A consortium of 27 Wi-Fi industry leaders led by Intel formed a coalition in October to push their own version of 802.11n. The Enhanced Wireless Consortium has developed its own specification of the new standard, in a bid to speed up the standards process and to make sure that the specifications needed for their own components are included.
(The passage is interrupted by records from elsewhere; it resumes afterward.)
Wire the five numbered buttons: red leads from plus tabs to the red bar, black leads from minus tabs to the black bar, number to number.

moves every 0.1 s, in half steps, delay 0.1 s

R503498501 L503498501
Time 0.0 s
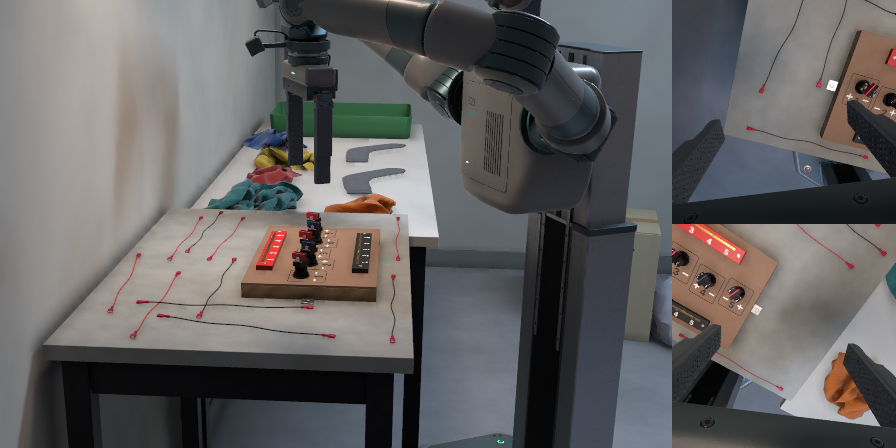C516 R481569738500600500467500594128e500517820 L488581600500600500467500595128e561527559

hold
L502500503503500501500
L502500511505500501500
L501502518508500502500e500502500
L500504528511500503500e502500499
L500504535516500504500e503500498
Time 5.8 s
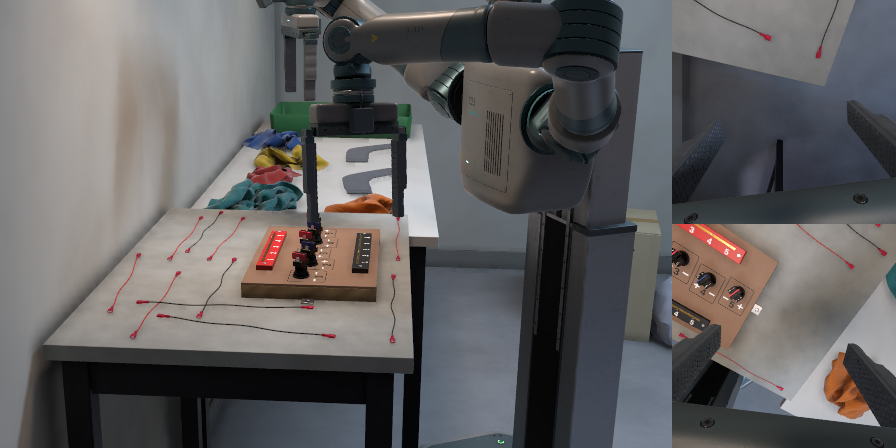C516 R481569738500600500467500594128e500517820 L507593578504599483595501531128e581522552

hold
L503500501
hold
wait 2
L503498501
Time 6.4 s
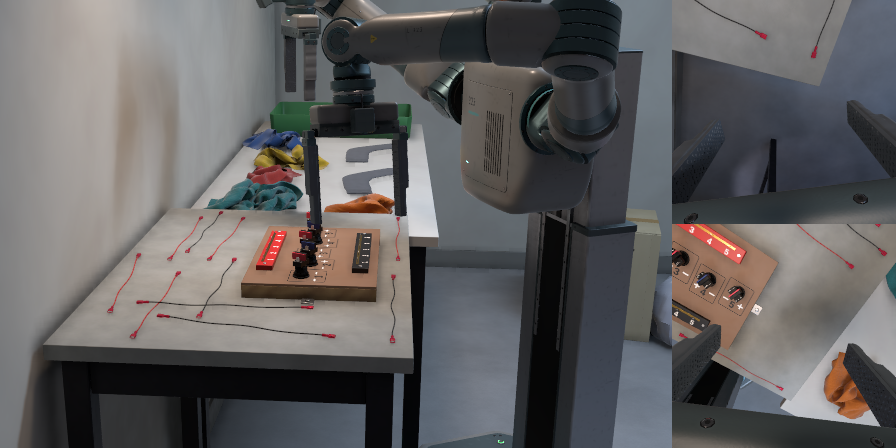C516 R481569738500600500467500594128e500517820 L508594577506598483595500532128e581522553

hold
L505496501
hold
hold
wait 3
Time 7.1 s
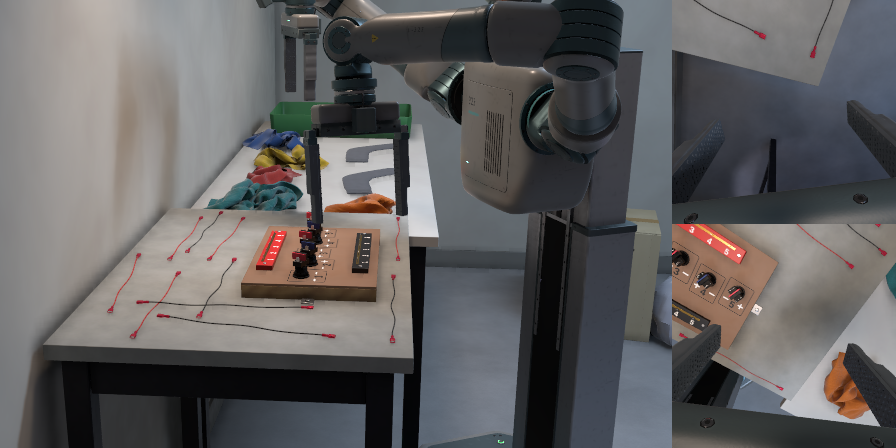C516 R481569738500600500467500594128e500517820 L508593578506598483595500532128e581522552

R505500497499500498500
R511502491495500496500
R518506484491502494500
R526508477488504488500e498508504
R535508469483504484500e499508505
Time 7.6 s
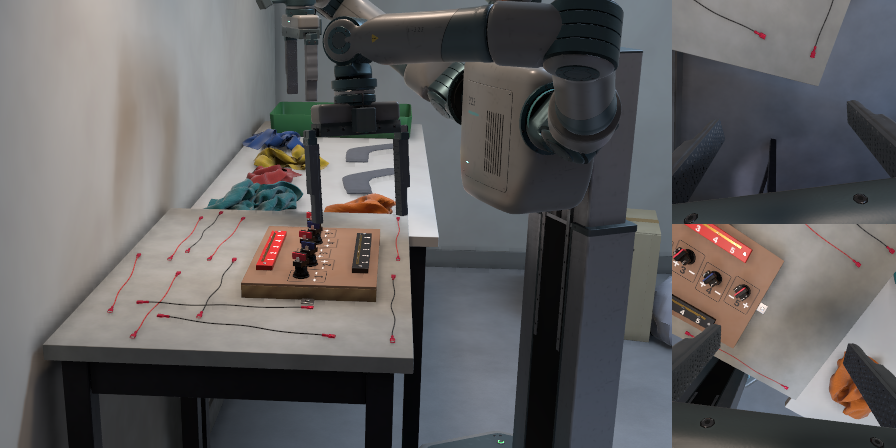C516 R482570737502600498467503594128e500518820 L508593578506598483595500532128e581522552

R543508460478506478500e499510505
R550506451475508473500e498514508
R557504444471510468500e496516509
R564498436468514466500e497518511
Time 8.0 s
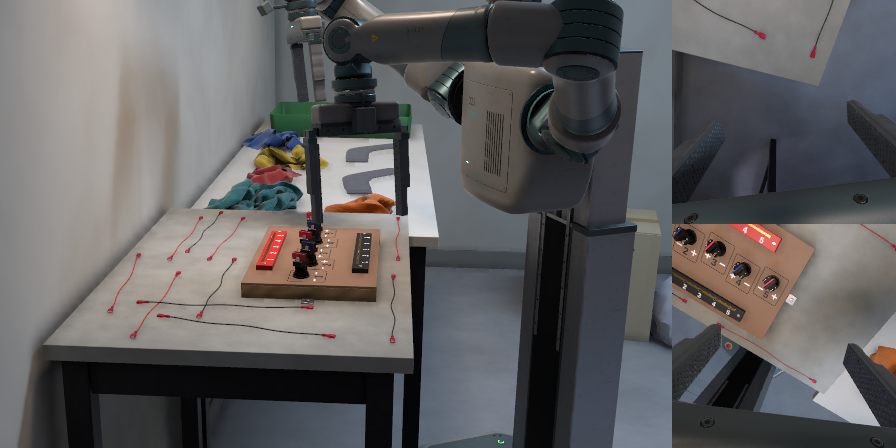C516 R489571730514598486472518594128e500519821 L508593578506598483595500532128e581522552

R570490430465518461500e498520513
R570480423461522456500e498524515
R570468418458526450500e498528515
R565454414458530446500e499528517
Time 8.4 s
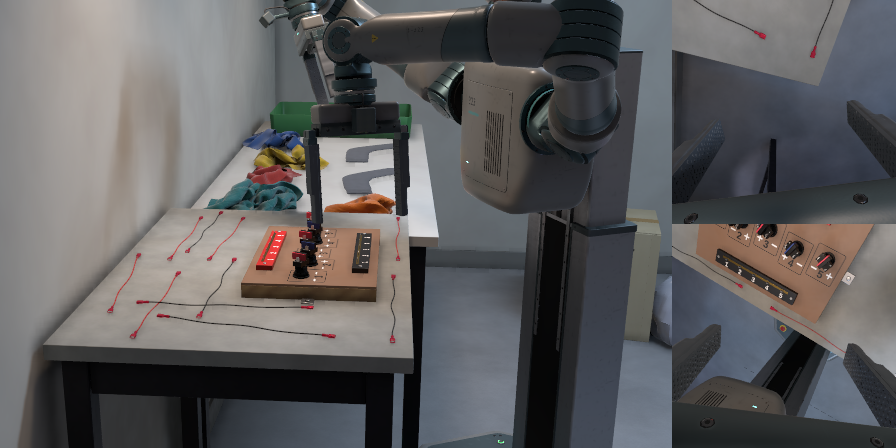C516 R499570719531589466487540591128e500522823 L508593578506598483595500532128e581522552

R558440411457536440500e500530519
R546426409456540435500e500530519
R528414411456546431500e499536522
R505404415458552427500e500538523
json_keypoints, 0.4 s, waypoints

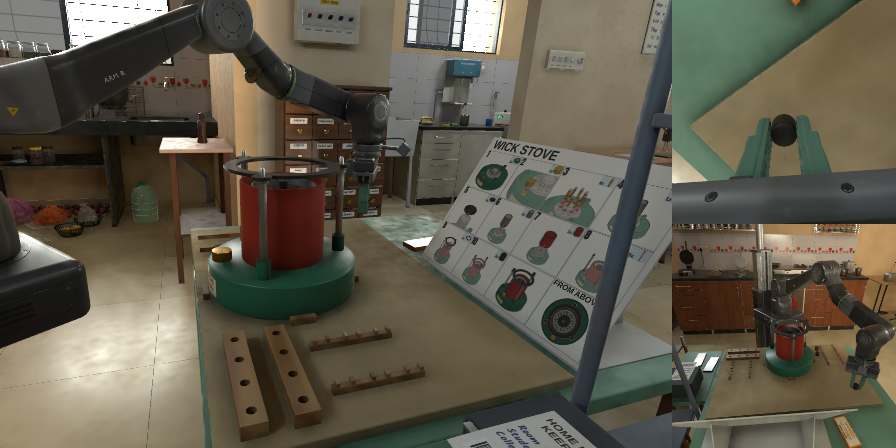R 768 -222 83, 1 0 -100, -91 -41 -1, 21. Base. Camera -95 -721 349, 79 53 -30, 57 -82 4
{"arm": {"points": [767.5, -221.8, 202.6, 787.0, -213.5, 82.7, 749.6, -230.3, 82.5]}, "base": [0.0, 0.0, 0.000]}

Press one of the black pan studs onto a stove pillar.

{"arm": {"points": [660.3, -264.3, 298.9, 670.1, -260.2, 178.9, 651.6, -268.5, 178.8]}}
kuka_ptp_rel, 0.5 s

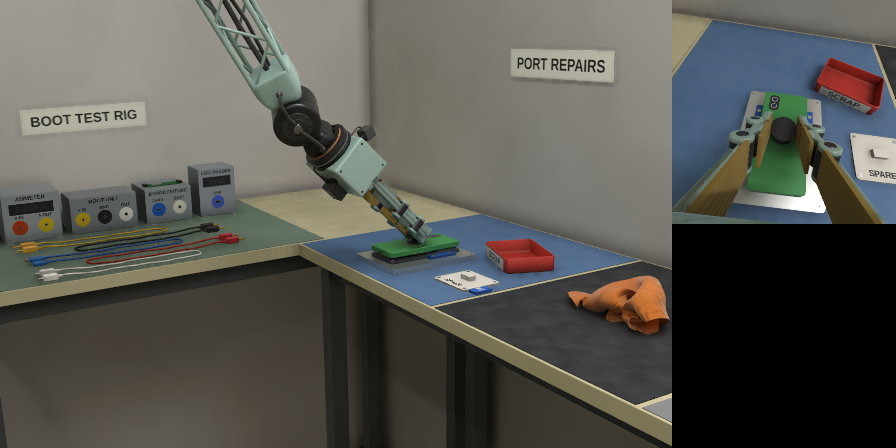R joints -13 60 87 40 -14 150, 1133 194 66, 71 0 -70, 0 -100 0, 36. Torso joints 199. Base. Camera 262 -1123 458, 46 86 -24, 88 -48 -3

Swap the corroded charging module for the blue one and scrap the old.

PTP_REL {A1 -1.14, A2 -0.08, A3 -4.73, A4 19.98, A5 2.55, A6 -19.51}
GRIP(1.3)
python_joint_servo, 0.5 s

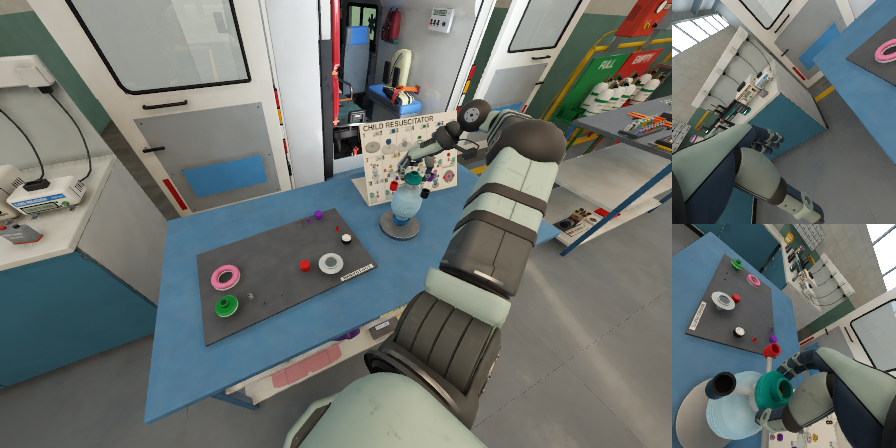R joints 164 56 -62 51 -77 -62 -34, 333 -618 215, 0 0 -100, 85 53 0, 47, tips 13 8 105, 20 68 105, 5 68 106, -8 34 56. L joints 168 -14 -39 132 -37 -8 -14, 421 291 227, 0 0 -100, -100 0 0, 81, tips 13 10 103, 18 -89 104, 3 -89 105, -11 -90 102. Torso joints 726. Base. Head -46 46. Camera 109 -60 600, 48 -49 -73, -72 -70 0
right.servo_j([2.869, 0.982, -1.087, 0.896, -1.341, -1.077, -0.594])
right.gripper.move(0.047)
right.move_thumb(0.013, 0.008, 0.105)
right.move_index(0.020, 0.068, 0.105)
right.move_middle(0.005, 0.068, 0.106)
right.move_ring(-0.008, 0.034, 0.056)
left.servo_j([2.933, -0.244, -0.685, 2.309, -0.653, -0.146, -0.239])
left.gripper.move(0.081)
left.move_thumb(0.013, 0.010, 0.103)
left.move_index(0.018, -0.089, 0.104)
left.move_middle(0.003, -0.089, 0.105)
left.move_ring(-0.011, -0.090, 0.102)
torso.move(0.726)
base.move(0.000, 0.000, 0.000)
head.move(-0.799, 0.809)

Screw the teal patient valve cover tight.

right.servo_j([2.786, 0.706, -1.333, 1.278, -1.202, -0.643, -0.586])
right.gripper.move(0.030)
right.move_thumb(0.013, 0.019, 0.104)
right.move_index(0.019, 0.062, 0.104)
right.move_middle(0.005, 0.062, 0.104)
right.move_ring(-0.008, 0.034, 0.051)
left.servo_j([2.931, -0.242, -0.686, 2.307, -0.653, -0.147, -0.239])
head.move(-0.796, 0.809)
The benefit for Intel and the other members of EWC would be that companies in the consortium could start manufacturing 802.11n chipsets before the standards are formally approved, safe in the knowledge that their equipment will at least be compatible with that of the other EWC members.

However, critics of the breakaway group argue that the Intel proposal leans too heavily in favour of PC devices and does not take into consideration the recent emergence of many other more portable Wi-Fi enabled devices of the type that are driving up use in the UK.

According to Philip Solis, a Wi-Fi analyst at ABI Research, there was much concern from major mobile handset developers such as Nokia and Motorola that the EWC proposal was not taking their products into account in its specifications, specifically regarding power-save features for handheld devices. Nevertheless, he is confident that the ratification of 802.11n will take place by the end of 2006.

The Cloud is taking the pragmatic approach that until 802.11n is finalised, the preceding protocols — 802.11a, b and g — are more than capable of fulfilling the services required of them. ‘802.11n will happen when it happens,’ said Drury. ‘In a competitive chipset market it is all about people trying to get their IP into the standards. Everybody in the 802.11n world realises they will have to play a bit of Realpolitik until everything gets sorted out.’

Standards are not the only issue facing Wi-Fi. The technology is likely to face formidable competition in the shape of 3G mobile networks, which will offer consumers alternative means of checking their e-mails and browsing the internet on the move.

Sam Lucero, senior analyst at ABI Research, believes that in comparison with the US, Wi-Fi growth in Europe generally is likely to be rather slow. He said that one of the main reasons for this is that services-based competition — in which service providers can piggyback on existing facilities — reduces the incentive for companies to develop their own distinct wireless infrastructures.

‘We believe the paradigm for wireless internet access in Europe will be more of a 3G phenomenon, rather than a municipal Wi-Fi phenomenon,’ said Lucero. ‘But The Cloud announcement does leave us cautiously optimistic that the UK might prove a precedent to the overall trends that we see playing out in Europe.’